都市の隙間に、新しい居場所を作る

東京のど真ん中、高層ビルが立ち並ぶその隙間にあるこの場所の名は「リトルトーキョー」。


元々寿司屋だった小さな建物を改装して生まれた新しい居場所です。
ここはイベントスペースやコワーキングスペースであると同時に「もう一つの肩書きを持てる場所」をコンセプトとした、コミュニティのあり方の実験場のような空間なんです。

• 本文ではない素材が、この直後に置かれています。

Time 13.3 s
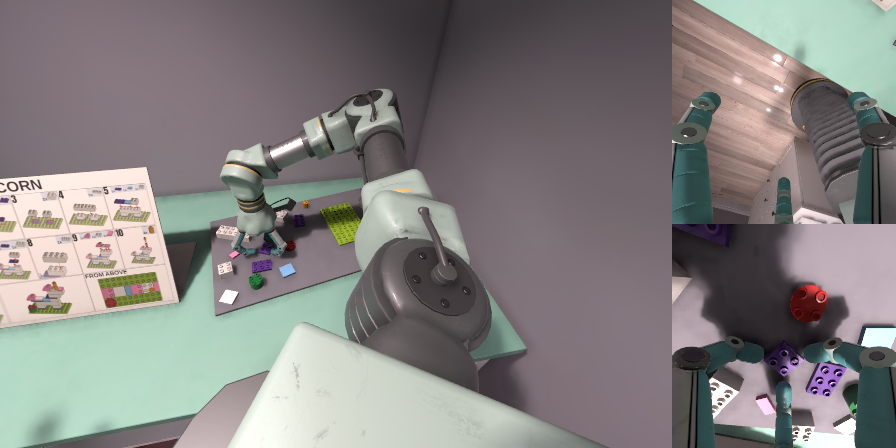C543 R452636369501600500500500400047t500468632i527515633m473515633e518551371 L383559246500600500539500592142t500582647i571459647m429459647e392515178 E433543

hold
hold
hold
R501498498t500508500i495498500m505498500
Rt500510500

創設者である日本仕事百貨代表のナカムラケンタさんは言います。

「この場所を利用する人は、”市民”としてこの場所をつくること、運営していくことに参加することになります。そしてバーテンダーや陶芸家といった“もう一つの肩書き”の自分を試したりしながら、自分たちの手で、まるで小さな“まち”のように皆の居場所を作って行くのです。」

使い手が主体的に参加して空間をつくることを通して新たな自分も発見するというリトルトーキョーのコンセプトは、toolboxの考え方とも近いように思えます。

使う人みんなで考えながらつくっていった

toolboxはコミュニケーションツール

みんなで空間を考える時、各々が「〜な感じにしたい」と曖昧なイメージを思い描くことはあっても、言葉でそれを共有したり、実際に絵を描いて進めて行く事はなかなか難しいものです。
ナカムラさんはtoolboxを、材料を調達するためだけでなく、むしろコミュニケーションのツールとして上手く活用出来たと言います。

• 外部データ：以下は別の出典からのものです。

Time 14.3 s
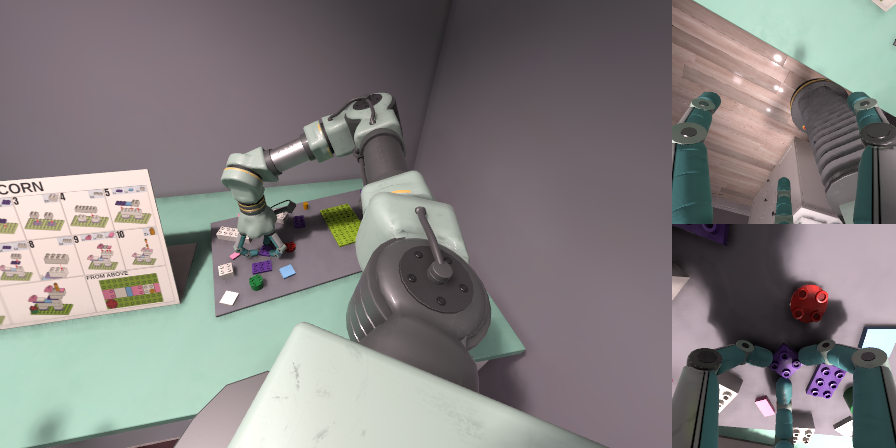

「材料やパーツを売っているサイトは沢山有るけれど、その中から何を選んでどのように使うか、素人にはなかなか分かりませんよね。toolboxでは商品の魅力や使い方を伝えているので、みんなでサイトを見てイメージを共有して想像を広げ、アイディアを出し合っていける。そうしたコミュニ ケーションツールとして活かすことができました。」

プロと素人、それぞれの役割

リトルトーキョーではtoolboxの’抗火石’と’タモ集成材’を使ってもらっています。
(抗火石は販売終了となりました)

「カウンターの腰壁に使った抗火石は新島の民宿saroのバーカウンターをイメージしました。最初は自分たちで石を積んで作ろうと思ったのですが、ここは綺麗に仕上げたかったので職人さんにお願いしました。テーブルはtoolboxでタモ集成材を買って天板にし、脚はホームセンターで材料を 買ってDIYでつくっています。元の内装の解体などは素人の自分たちがやり、不安なところは職人さんや内装屋さんにサポートしてもらっています。できることは自分たちでやり、プロに頼むべきことはプロに頼る、という考え方です。」

参考にした新島saroのバースペース(写真:下林彩子)

使い手が自分で使い方をイメージしながらつくることでこそ生まれる居心地に、熟練の技による仕上がりの美しさや確かさを、どう組み合わせていくかを考えるのも空間づくりの楽しみでしょう。

バーカウンターの抗火石は職人技を頼った

自分たちで作る事の価値

「セルフビルドをしようとすると、”ここで自分は何をするだろうか・・どのように時間を過ごすんだろうか・・”と、どんどん細かく想像を深めていくようになるんです。そして、つくっていくプロセスも自分ゴトになることによって、本当の意味で居心地の良い空間が出来るんじゃないでしょうか。人が考えて出来上がった空間を与えられて使うのに比べて愛着も深まるし、楽しんで使って行こう!という気持ちが高まるように思います。」

リトルトーキョーは今後も、関わる人たちみんなのアイディアで、時間とともに少しずつ変わり続けていきます。
人の手に馴染む素材を使って人の”手”でつくられた空間は、そうした自然な変化を受け入れながら、ますます居心地のよい場所になっていくことでしょう。